October 11, 2008 15:13

During a special StarCraft II gameplay panel Friday at BlizzCon 2008, Blizzard made a surprise announcement about the long awaited real-time strategy sequel: the game will be released in three separate parts as a trilogy.

Rob Pardo, executive vice president of game design at Blizzard, told an eager audience that StarCraft II would ship with the Terran single player campaign only, along with the full multiplayer. The Zerg campaign and Protoss campaign will be released later on as separate expansions. Each single player campaign will have its own title, too. The Terran campaign will be called "Wings of Liberty," the Zerg campaign will be titled "Heart of the Swarm," and the Protoss campaign will be called "Legacy of the Void." Pardo said that each campaign will consist of between 26 to 30 missions, and the total single player experience will be three to four times larger than the original StarCraft.

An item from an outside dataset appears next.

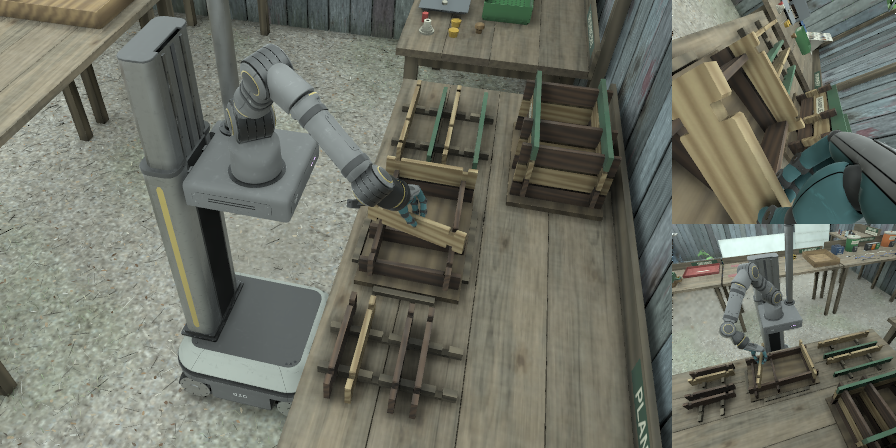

The Terran single player campaign, titled "The Wings of Liberty," will ship with the first release of StarCraft II, which includes the full multiplayer mode.

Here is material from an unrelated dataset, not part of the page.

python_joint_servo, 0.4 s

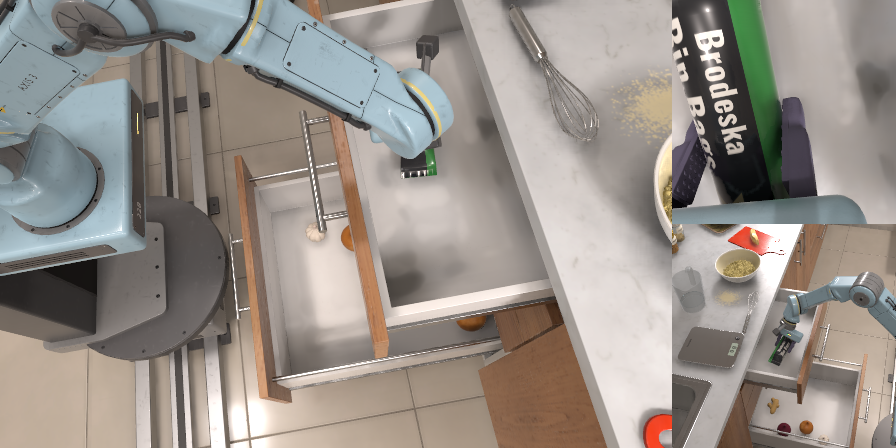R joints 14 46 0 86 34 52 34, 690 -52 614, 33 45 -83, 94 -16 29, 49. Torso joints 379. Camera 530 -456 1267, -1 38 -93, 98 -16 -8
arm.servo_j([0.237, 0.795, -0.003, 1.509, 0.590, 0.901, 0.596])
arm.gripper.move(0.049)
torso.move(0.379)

Pardo explained the reasoning behind the decision. He explained that the development team has simply bit off more than it could chew in terms of StarCraft II's story and content. As a result, Blizzard had three choices. Option A was to cut out a lot of the game's single player content and make the story more linear. Option B was to keep all of the content and release the three campaigns separately. And Option C was to find a compromise and potentially delay the game. Pardo asked the audience which option they wanted, and the crowd enthusiastically cheered for B while booing the other options.

The Zerg campaign, titled "Heart of the Swarm," will ship after the first release of StarCraft II.

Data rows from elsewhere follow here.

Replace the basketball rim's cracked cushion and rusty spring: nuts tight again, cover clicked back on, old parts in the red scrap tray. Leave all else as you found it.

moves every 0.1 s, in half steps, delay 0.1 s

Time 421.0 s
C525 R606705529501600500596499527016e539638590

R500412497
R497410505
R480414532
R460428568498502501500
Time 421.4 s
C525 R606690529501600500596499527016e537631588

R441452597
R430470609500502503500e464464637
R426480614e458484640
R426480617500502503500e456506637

Unfortunately, Pardo and other Blizzard team members wouldn't say when the first StarCraft II will be released and what kind of launch timeline the expansion campaigns will have. Blizzard didn't discuss pricing for the games, either, or if the three campaigns will be stand-alone expansions. Pardo did say that each campaign will have unique units only available in the single player mode, and that all three storylines will be epic in scale and will feature plenty of cinematic content, alternate missions.

The Protoss campaign, titled "Legacy of the Void," will be the third and final StarCraft II title.

While the hardcore StarCraft fans at BlizzCon applauded the decision, splitting the long-awaited sequel into three parts is definitely a risky move that could upset some PC gamers that are reluctant to pay up to three times more than they expected for StarCraft II. But the gameplay panel at BlizzCon did offer a number of intriguing glimpses into the epic, three-part story, which will include quite a bit of back story on Sarah Kerrigan's origin and transformation into the Queen of Blades.